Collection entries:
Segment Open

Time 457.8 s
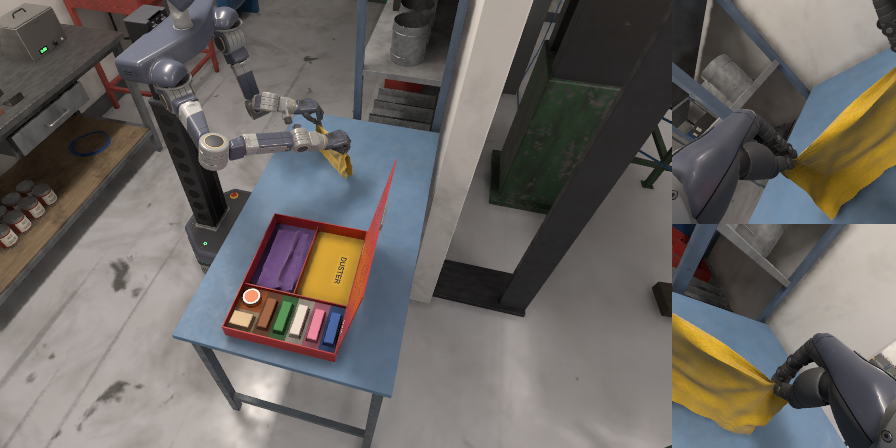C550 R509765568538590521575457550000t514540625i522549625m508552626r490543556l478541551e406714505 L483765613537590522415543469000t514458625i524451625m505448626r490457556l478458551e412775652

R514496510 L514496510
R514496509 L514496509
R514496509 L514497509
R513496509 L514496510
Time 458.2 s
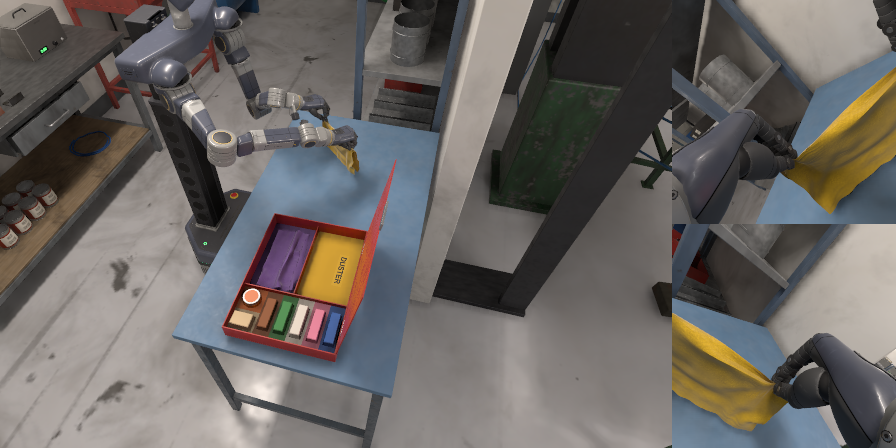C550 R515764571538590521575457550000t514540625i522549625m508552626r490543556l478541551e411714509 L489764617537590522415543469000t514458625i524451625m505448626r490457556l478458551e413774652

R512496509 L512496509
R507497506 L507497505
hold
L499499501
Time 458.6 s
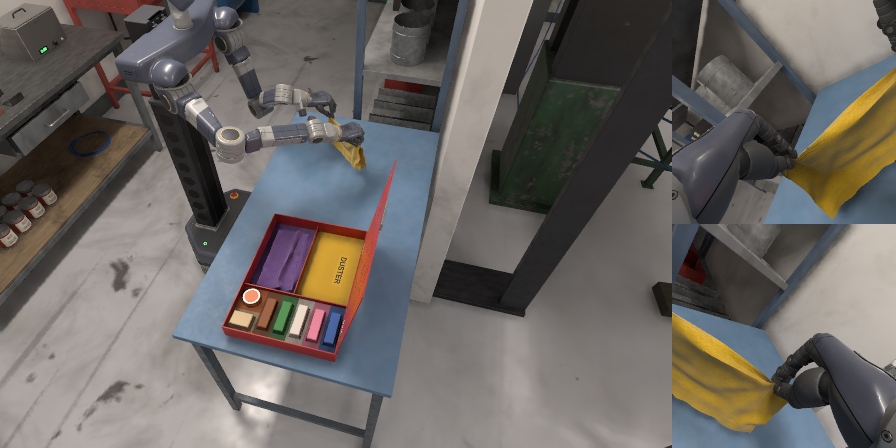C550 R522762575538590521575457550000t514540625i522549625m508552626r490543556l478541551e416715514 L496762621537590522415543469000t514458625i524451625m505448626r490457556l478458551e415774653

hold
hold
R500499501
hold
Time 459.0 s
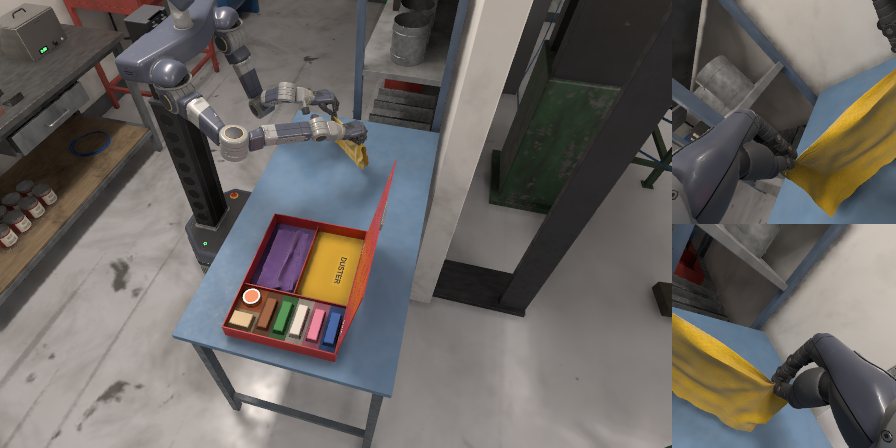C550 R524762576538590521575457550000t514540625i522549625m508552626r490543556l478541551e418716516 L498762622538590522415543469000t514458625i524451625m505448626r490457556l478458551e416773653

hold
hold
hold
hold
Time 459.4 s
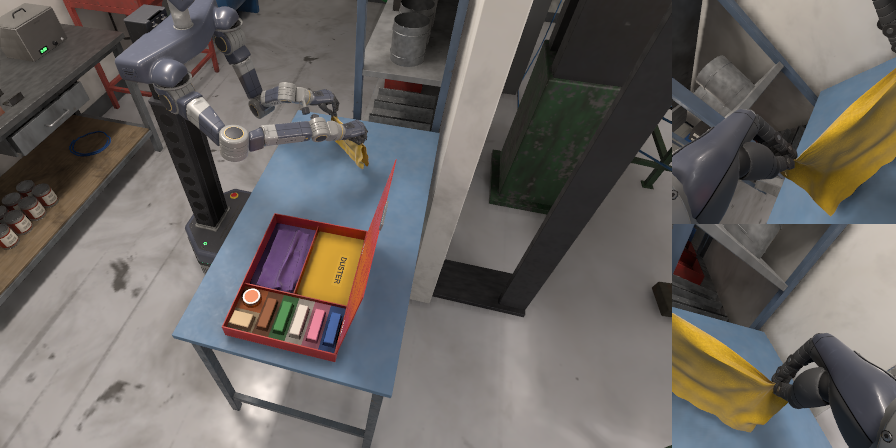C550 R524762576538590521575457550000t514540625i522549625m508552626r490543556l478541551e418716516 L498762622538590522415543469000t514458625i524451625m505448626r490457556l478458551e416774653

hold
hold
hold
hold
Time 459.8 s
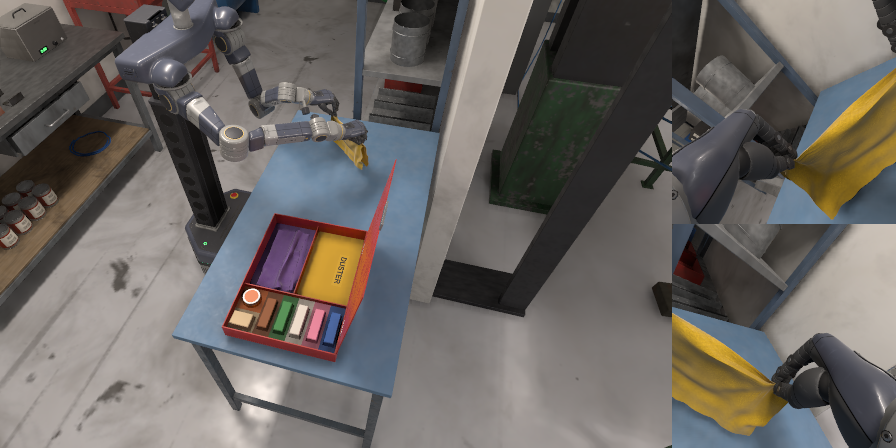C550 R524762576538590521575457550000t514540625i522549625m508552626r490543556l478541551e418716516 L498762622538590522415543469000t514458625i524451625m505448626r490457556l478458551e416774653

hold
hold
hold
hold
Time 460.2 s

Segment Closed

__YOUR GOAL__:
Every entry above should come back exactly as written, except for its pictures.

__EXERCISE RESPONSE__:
Time 457.8 s
C550 R509765568538590521575457550000t514540625i522549625m508552626r490543556l478541551e406714505 L483765613537590522415543469000t514458625i524451625m505448626r490457556l478458551e412775652

R514496510 L514496510
R514496509 L514496509
R514496509 L514497509
R513496509 L514496510
Time 458.2 s
C550 R515764571538590521575457550000t514540625i522549625m508552626r490543556l478541551e411714509 L489764617537590522415543469000t514458625i524451625m505448626r490457556l478458551e413774652

R512496509 L512496509
R507497506 L507497505
hold
L499499501
Time 458.6 s
C550 R522762575538590521575457550000t514540625i522549625m508552626r490543556l478541551e416715514 L496762621537590522415543469000t514458625i524451625m505448626r490457556l478458551e415774653

hold
hold
R500499501
hold
Time 459.0 s
C550 R524762576538590521575457550000t514540625i522549625m508552626r490543556l478541551e418716516 L498762622538590522415543469000t514458625i524451625m505448626r490457556l478458551e416773653

hold
hold
hold
hold
Time 459.4 s
C550 R524762576538590521575457550000t514540625i522549625m508552626r490543556l478541551e418716516 L498762622538590522415543469000t514458625i524451625m505448626r490457556l478458551e416774653

hold
hold
hold
hold
Time 459.8 s
C550 R524762576538590521575457550000t514540625i522549625m508552626r490543556l478541551e418716516 L498762622538590522415543469000t514458625i524451625m505448626r490457556l478458551e416774653

hold
hold
hold
hold
Time 460.2 s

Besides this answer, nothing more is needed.